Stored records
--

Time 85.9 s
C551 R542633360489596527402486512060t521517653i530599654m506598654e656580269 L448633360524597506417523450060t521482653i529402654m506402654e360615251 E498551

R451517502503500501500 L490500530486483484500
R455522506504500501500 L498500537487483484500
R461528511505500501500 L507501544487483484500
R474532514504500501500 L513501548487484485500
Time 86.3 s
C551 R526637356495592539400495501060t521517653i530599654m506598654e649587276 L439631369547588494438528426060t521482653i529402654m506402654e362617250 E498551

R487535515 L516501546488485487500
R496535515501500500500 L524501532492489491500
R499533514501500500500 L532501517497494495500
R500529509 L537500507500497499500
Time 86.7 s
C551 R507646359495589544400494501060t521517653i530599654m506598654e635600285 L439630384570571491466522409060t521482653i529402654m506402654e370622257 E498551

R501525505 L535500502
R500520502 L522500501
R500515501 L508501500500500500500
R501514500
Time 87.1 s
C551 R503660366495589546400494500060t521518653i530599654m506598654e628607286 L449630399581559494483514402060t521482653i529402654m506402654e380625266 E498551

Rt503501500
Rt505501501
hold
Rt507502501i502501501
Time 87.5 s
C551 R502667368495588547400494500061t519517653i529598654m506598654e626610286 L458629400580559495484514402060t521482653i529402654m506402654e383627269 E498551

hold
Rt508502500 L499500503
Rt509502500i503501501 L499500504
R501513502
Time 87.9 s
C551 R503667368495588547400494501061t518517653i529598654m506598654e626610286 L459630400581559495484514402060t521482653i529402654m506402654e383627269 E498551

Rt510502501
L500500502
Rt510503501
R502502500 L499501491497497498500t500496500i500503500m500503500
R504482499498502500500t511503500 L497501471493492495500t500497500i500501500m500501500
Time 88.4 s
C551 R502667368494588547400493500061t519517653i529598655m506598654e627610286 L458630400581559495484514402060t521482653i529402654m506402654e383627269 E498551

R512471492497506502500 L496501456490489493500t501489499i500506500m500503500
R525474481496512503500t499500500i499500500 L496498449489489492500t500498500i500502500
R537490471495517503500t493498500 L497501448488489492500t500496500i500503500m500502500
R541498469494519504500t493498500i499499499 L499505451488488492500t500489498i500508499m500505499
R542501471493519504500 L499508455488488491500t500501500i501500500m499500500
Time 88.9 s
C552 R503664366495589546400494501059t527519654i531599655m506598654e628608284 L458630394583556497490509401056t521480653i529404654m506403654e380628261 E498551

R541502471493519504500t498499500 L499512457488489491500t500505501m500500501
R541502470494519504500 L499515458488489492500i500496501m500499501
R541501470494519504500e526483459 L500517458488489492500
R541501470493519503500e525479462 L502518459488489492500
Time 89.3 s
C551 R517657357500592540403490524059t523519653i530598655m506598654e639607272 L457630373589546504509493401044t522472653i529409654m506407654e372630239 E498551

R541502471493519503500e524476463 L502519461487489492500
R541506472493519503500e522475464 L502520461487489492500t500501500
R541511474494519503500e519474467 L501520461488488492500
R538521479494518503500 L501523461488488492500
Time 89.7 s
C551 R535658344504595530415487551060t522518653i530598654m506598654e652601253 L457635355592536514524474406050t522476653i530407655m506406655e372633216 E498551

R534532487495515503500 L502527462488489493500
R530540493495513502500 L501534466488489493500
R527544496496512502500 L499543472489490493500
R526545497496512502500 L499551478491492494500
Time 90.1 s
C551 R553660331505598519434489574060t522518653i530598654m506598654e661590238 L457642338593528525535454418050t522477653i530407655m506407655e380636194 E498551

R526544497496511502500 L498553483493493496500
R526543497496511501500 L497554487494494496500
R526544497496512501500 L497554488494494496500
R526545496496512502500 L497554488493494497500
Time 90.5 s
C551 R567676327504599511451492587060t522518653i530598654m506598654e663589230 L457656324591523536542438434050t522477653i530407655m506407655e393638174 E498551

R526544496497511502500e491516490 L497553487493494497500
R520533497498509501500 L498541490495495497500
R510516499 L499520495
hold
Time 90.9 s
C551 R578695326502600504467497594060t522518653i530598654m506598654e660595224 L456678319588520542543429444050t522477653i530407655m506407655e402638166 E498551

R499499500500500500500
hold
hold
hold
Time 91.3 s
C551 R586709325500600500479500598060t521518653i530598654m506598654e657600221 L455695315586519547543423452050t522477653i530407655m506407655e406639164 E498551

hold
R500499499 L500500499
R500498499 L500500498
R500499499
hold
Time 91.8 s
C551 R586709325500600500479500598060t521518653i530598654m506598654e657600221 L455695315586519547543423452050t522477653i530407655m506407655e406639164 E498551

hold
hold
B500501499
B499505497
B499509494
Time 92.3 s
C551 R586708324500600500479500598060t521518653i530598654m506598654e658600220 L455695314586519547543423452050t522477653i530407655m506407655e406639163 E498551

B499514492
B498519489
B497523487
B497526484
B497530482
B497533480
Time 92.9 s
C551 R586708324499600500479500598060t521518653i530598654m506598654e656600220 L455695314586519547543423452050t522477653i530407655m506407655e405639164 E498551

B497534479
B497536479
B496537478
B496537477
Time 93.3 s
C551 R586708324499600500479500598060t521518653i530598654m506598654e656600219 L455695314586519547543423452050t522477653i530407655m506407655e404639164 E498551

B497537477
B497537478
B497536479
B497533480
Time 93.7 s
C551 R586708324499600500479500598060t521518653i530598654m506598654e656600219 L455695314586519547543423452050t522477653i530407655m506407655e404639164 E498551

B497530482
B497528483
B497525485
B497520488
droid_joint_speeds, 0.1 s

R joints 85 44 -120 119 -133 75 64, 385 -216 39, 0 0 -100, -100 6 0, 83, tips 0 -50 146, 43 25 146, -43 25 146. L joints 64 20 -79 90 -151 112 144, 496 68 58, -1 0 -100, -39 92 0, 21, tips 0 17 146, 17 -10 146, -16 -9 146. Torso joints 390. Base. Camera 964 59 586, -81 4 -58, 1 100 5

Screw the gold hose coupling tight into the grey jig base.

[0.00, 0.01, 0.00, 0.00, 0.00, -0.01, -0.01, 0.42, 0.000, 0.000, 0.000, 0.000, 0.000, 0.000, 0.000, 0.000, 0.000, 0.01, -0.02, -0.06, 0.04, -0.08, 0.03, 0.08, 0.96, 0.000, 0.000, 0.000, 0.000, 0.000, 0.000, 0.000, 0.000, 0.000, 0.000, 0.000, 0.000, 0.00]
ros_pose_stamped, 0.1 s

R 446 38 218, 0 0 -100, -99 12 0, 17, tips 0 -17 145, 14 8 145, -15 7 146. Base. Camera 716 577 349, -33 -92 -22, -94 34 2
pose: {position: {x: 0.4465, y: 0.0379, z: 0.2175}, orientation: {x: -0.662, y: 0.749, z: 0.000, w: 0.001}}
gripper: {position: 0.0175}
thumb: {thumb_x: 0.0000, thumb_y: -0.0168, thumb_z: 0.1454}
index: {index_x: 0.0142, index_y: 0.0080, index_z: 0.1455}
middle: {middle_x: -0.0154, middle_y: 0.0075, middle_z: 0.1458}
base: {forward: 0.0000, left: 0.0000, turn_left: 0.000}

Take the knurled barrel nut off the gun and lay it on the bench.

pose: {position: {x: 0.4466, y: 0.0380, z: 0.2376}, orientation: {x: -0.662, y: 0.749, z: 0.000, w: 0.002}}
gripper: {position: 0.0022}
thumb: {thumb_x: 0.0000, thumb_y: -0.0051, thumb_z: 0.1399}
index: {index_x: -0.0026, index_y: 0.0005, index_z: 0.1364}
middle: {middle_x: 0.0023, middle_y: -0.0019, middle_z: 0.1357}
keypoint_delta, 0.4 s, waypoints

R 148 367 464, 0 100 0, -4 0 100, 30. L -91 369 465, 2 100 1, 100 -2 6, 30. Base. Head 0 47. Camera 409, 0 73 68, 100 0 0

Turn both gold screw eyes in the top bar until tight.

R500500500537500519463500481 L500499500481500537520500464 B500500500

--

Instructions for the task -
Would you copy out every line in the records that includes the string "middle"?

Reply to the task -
middle: {middle_x: -0.0154, middle_y: 0.0075, middle_z: 0.1458}
middle: {middle_x: 0.0023, middle_y: -0.0019, middle_z: 0.1357}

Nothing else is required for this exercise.